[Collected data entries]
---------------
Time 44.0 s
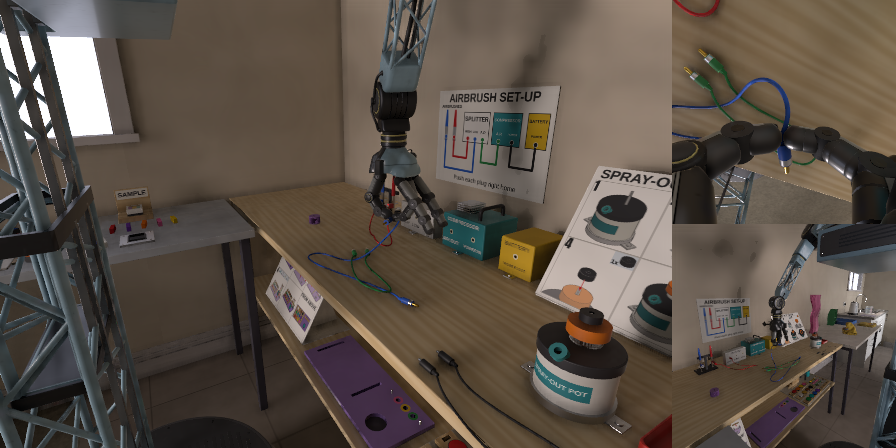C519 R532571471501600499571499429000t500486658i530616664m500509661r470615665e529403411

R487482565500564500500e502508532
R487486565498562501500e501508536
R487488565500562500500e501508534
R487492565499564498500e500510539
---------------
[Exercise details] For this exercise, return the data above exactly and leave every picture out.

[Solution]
Time 44.0 s
C519 R532571471501600499571499429000t500486658i530616664m500509661r470615665e529403411

R487482565500564500500e502508532
R487486565498562501500e501508536
R487488565500562500500e501508534
R487492565499564498500e500510539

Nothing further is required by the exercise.